Idiopathic pulmonary haemosiderosis is a rare disease primarily affecting children. The condition is characterized by widespread bleeding from alveolar capillaries, resulting in symptoms such as haemoptysis, shortness of breath and iron deficiency anaemia. However, it is not a specific disease and sometimes can manifest solely as anaemia, which may be easily overlooked and misdiagnosed. The purpose of this case report was to describe a 1-year-old boy who exhibited haemolytic anaemia as the only symptom of idiopathic pulmonary haemosiderosis, with the intention of offering clinical insights into the precise diagnosis and subsequent management of this rare and easily misdiagnosed disease.
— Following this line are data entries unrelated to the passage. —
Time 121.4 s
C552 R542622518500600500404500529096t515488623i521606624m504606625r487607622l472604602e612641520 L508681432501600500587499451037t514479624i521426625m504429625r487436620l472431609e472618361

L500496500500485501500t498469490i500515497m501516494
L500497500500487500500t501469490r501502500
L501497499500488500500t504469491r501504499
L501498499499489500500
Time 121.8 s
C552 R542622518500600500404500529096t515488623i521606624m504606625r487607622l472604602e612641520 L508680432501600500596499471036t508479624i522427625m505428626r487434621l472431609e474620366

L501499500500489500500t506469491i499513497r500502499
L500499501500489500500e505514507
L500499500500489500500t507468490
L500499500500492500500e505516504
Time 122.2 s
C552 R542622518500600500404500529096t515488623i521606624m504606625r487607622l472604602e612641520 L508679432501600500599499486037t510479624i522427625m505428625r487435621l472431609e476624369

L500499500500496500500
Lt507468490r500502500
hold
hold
Clinicians should keep idiopathic pulmonary haemosiderosis in mind when evaluating children with haemolytic anaemia and promptly initiate testing and treatment to prevent misdiagnosis and improve outcomes.
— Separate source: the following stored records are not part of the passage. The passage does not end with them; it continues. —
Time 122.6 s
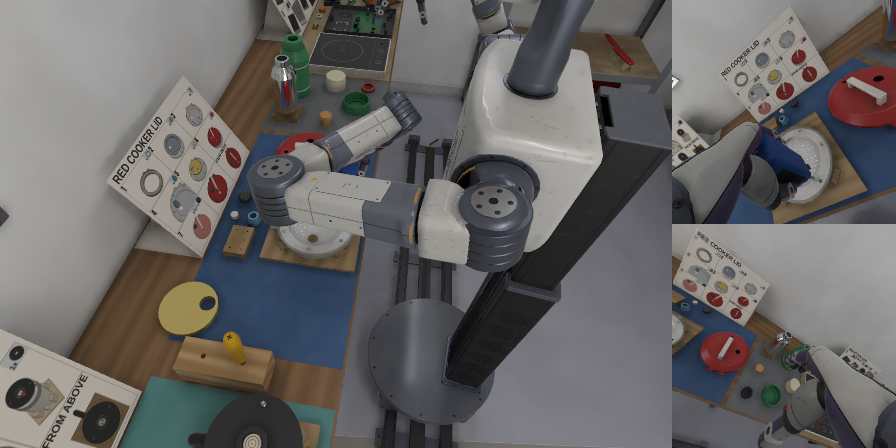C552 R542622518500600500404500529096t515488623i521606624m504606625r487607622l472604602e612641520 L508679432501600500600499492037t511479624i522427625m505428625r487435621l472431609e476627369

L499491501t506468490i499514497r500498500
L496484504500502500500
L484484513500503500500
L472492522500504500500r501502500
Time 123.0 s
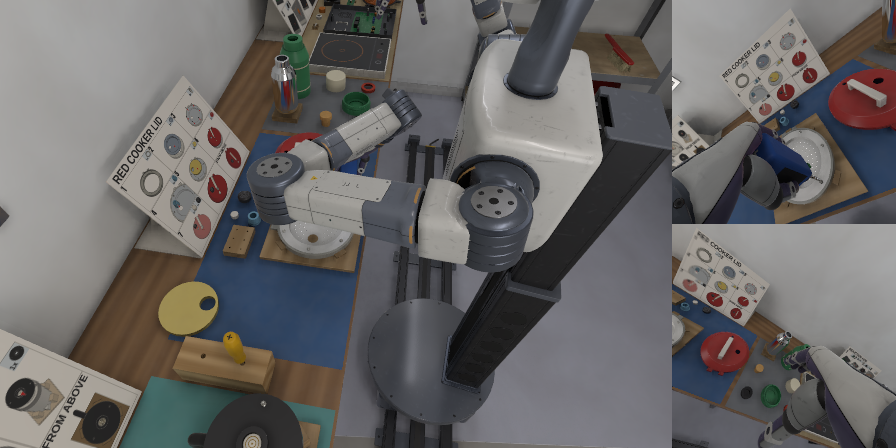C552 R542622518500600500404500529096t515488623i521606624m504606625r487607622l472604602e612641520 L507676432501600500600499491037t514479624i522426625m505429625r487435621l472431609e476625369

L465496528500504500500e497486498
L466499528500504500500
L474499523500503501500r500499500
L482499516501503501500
Keywords: Idiopathic pulmonary haemosiderosis; case report; child; diagnosis; haemolytic anaemia.

Figure 1.

Chest X-rays and computed tomography (CT) of a 1-year-old male that was initially admitted because of experiencing a pallid-yellow face for 1 week and pale red urine on one occasion more than 10 days before admission: (a) the first chest radiograph undertaken during the first hospitalization (between 29 May 2022 and 2 June 2022) showed no significant abnormalities in the heart, lungs or diaphragm; (b) the second chest radiograph undertaken during the second hospitalization (between 27 June 2022 and 29 June 2022) showed increased lung texture in both lungs; (c) the third chest radiograph undertaken during the third hospitalization (between 21 February 2023 and 2 March 2023) showed no significant abnormalities in the heart, lungs or diaphragm and (d) chest CT scan during the third hospitalization (between 21 February 2023 and 2 March 2023) showed diffuse alveolar exudate in both lungs.